2.3.2.3 Margin to Overfill According to the CNP-1 UFSAR, Section 14.2.4.4, "The termination of break flow occurs before the steam generator would overfill into the main steam piping. A specific overfill calculation was not included in the original analysis; however, a more recent analysis described below confirms the continued validity of this assumption." Section 14.2.4.4 of the CNP-1 UFSAR also states:

Demonstration that the ruptured steam generator does not overfill during the accident has more recently been performed by utilizing an NRC-approved thermal hydraulic analysis code. Reference 2 ["Acceptance for Referencing of Licensing Topical Report WCAP-10698 'SGTR Analysis Methodology to Determine the Margin to Steam Generator Overfill,' December 1984," letter from C. E. Rossi, NRC, to Alan E. Ladieu, Westinghouse Owners' Group SGTR Subgroup Chairman, March 30, 1987] includes the NRC's approval of the break flow model contained within the LOFTTR2 computer code that has been used for the Cook unit-specific supplemental overfill analysis. The approved code

simulates the plant response, and models specific operator actions. Thus, a more realistic representation of the break flow during the accident is obtained.

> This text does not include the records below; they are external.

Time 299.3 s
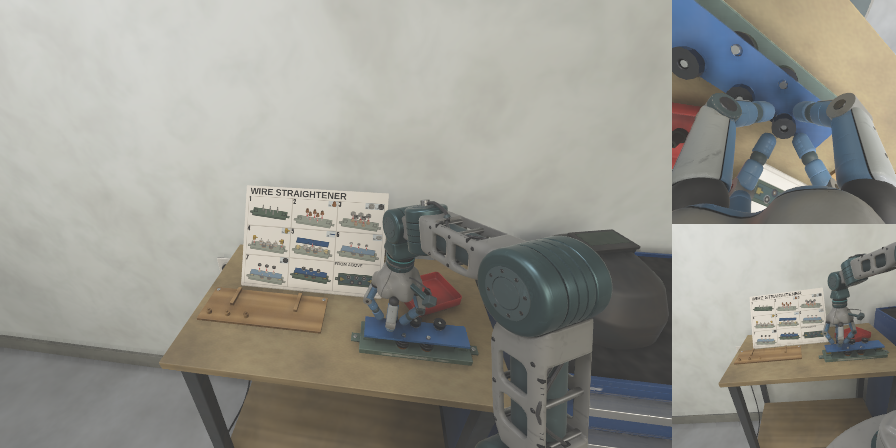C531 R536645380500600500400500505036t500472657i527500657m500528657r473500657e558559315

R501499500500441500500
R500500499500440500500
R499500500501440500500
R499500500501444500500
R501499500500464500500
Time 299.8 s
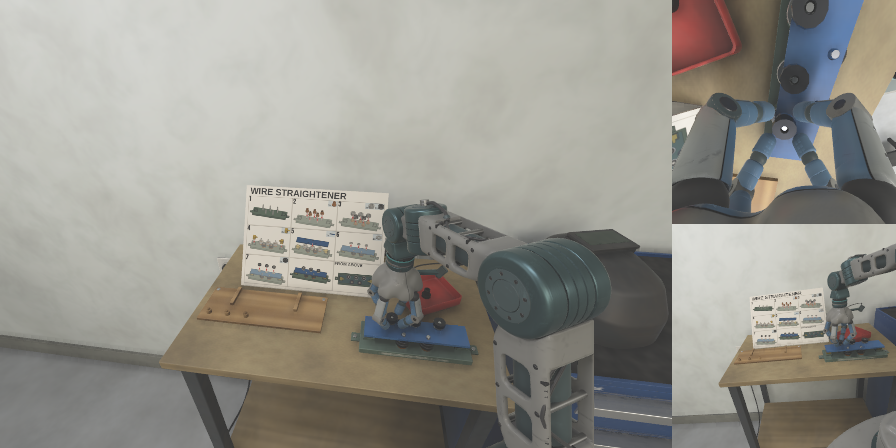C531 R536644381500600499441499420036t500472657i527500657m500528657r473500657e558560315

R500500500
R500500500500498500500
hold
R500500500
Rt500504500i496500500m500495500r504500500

The supplemental analysis demonstrates that break flow following the complete severance of a steam generator tube is terminated within 52 minutes after initiation of the tube rupture and overfill of the steam generator does not occur.

The resultant mass release data from this recent overfill analysis has been confirmed to remain bounded by the mass release data calculated with the current licensing basis analysis methodology, which assumes break flow persisting for 30 minutes from the initiation of the accident.

The discussion on SGTR contained in WCAP-17762-NP also includes reference information to the license amendment and review documents associated with the incorporation of the margin-to-overfill analysis into the CNP-1 licensing basis. These documents indicate that, although the UFSAR specifically references the NRG-approval of a topical report, the NRC staff did not approve the incorporation of this topical report into the CNP-1 licensing basis, because the CNP-1 margin-to-overfill analysis did not reflect the set of conservative assumptions that had been applied in the generic analysis documented in the topical report.

This supplemental analysis, however, is based on assumptions that are non-bounding of permissible plant operation, do not consider uncertainties, and do not include a limiting single active component failure in the mitigating safety system. The analyses also demonstrate a very small available margin to steam generator overfill. Such assumptions, which reduce analytic margin in favor of improving the final result, compromise the ability of the analysis to demonstrate that the plant can maintain margin-to-overfill during an SGTR event in the same range of variations in possible scenarios required of a typical licensing basis safety analysis. In practice, the NRC staff has not accepted analytic approaches that refer to the amendment approving these reductions in analytic margins as a precedent. However, since these assumptions were previously analyzed and approved by the NRC staff, specifically for CNP, the NRC staff presently accepts the previously approved analytic assumptions.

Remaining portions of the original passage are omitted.